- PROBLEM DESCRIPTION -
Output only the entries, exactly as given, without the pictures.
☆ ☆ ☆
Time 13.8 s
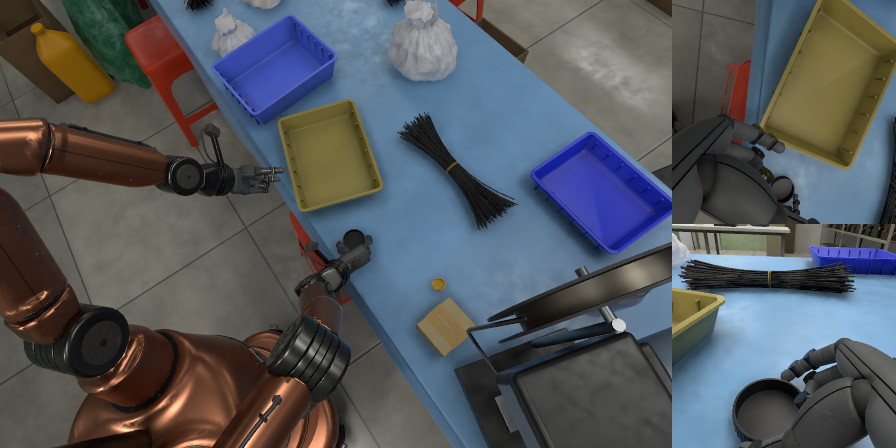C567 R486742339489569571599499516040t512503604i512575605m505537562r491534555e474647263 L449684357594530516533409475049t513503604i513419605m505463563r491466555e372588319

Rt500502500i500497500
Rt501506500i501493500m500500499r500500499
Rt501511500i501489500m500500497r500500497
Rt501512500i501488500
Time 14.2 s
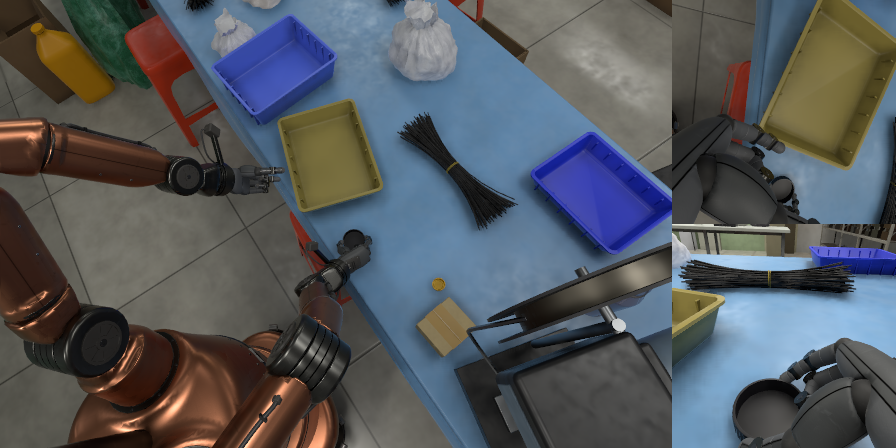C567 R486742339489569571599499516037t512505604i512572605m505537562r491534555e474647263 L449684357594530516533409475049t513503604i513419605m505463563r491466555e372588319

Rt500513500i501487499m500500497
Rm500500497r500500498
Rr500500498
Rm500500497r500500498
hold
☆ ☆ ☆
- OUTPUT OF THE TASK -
Time 13.8 s
C567 R486742339489569571599499516040t512503604i512575605m505537562r491534555e474647263 L449684357594530516533409475049t513503604i513419605m505463563r491466555e372588319

Rt500502500i500497500
Rt501506500i501493500m500500499r500500499
Rt501511500i501489500m500500497r500500497
Rt501512500i501488500
Time 14.2 s
C567 R486742339489569571599499516037t512505604i512572605m505537562r491534555e474647263 L449684357594530516533409475049t513503604i513419605m505463563r491466555e372588319

Rt500513500i501487499m500500497
Rm500500497r500500498
Rr500500498
Rm500500497r500500498
hold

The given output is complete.